Friday, November 15, 2013

Substructure fingerprints and the cartridge

Substructure fingerprints and the PostgreSQL cartridge

The previous post about using fingerprints for substructure screening covered the basics and looked at screenout rates. A more important point is how well the fingerprints perform in a real-world application.

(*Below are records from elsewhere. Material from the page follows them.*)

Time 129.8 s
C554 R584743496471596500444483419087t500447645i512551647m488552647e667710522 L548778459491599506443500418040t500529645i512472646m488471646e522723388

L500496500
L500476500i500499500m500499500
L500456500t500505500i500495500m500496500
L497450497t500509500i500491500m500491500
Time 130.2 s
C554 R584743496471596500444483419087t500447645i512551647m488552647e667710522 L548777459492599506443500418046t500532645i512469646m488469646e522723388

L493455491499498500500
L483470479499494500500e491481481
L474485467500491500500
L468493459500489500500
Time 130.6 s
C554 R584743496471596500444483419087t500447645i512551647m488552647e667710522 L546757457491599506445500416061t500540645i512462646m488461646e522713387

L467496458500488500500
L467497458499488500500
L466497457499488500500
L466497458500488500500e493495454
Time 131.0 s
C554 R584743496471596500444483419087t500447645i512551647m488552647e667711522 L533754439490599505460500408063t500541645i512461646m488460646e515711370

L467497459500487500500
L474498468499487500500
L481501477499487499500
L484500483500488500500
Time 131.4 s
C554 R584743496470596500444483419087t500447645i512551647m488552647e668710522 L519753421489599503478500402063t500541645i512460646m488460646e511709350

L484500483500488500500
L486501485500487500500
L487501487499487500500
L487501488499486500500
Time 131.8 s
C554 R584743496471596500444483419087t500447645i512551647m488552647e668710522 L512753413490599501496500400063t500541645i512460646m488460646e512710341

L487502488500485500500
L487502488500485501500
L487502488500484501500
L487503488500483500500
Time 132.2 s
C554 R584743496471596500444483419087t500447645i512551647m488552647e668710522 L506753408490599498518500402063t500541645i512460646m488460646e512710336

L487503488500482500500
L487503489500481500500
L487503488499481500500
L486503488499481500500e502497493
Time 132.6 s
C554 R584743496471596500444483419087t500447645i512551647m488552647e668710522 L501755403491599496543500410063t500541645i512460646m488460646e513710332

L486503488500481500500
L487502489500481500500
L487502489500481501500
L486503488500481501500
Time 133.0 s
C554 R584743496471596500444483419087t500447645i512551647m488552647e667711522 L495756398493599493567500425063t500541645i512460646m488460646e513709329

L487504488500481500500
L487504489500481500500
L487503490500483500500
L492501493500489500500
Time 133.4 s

The use I will pick here is integration with the RDKit cartridge for PostgreSQL.

The RDKit cartridge includes integration with PostgreSQL's Generalized Search Tree (GiST) index engine and allows indices to be built for molecule columns that help with substructure search.

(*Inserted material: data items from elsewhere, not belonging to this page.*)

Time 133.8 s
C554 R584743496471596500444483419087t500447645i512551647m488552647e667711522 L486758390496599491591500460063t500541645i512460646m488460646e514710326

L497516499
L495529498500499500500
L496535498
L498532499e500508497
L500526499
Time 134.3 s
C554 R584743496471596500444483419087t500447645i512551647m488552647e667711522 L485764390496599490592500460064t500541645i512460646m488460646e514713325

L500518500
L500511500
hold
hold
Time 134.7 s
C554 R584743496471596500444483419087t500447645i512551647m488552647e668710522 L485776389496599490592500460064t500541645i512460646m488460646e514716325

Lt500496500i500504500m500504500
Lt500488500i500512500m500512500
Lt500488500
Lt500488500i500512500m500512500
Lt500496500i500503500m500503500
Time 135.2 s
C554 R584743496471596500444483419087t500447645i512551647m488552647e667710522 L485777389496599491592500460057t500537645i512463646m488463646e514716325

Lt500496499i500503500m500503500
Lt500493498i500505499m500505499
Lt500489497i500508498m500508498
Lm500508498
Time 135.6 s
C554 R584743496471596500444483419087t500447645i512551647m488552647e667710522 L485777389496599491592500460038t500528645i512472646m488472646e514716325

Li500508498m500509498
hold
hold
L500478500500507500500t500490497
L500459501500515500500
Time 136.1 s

To demonstrate this, I'll start by collecting the 50K compounds that I've been using into a database and building an index:

~/RDKit_blog/data > psql -c 'create table raw_data2 (chemblid integer, smiles text)' fptest
CREATE TABLE
~/RDKit_blog/data > zcat chembl16_50K_sss.txt.gz | sed 's/\\/\\\\/g' | psql -c "copy raw_data2 (chemblid,smiles) from stdin with delimiter ' '" fptest
~/RDKit_blog/data > psql fptest
psql (9.2.4)
Type "help" for help.

fptest=# \timing
Timing is on.
fptest=# select * into mols from (select chemblid,mol_from_smiles(smiles::cstring) m from raw_data2) tmp where m is not null;
SELECT 50000
Time: 36408.113 ms
fptest=# create index molidx on mols using gist(m);
CREATE INDEX
Time: 56578.796 ms

Add an additional query set, the Murcko scaffolds for the ZINC_leads set:

fptest=# select id,mol_murckoscaffold(m) m into zinc_leads_scaffolds from zinc_leads;
SELECT 500
Time: 108.871 ms

Now try a couple substructure queries using some random ZINC_leads scaffolds:

fptest=# select * from zinc_leads_scaffolds order by random() limit 5;
      id      |               m               
--------------+-------------------------------
 ZINC35324029 | c1ccc([C@@H]2CO2)cc1
 ZINC05920112 | S=c1ssc2c1SCS2
 ZINC16848052 | c1nnc[nH]1
 ZINC00102676 | O=c1[nH]c(=O)n(-c2ccccc2)s1
 ZINC00265495 | O=C1O[C@H](c2ccoc2)C2CCCC=C12
(5 rows)

Time: 3.029 ms
fptest=# select * from mols where m@>'c1ccc([C@@H]2CO2)cc1';
 chemblid |                   m                   
----------+---------------------------------------
  1355230 | C=CCOC1=CC(=O)c2ccccc2C12CO2
  1122083 | OC1c2ccc3c4ccccc4c4ccccc4c3c2C2OC2C1O
   238553 | NC(=O)N1c2ccccc2C2OC2c2ccccc21
   624377 | Cc1ccc(C2OC2C(=O)c2ccc3c(c2)CCCC3)cc1
(4 rows)

Time: 13.225 ms
fptest=# select * from mols where m@>'O=c1[nH]c(=O)n(-c2ccccc2)s1';
 chemblid |              m               
----------+------------------------------
   495448 | O=c1sn(-c2ccccc2)c(=O)n1CCCl
(1 row)

Time: 3.698 ms
fptest=# select count(*) from mols where m@>'c1nnc[nH]1';
 count 
-------
   986
(1 row)

Time: 80.336 ms

The individual queries using the index are nice and fast. How about if I turn the index off?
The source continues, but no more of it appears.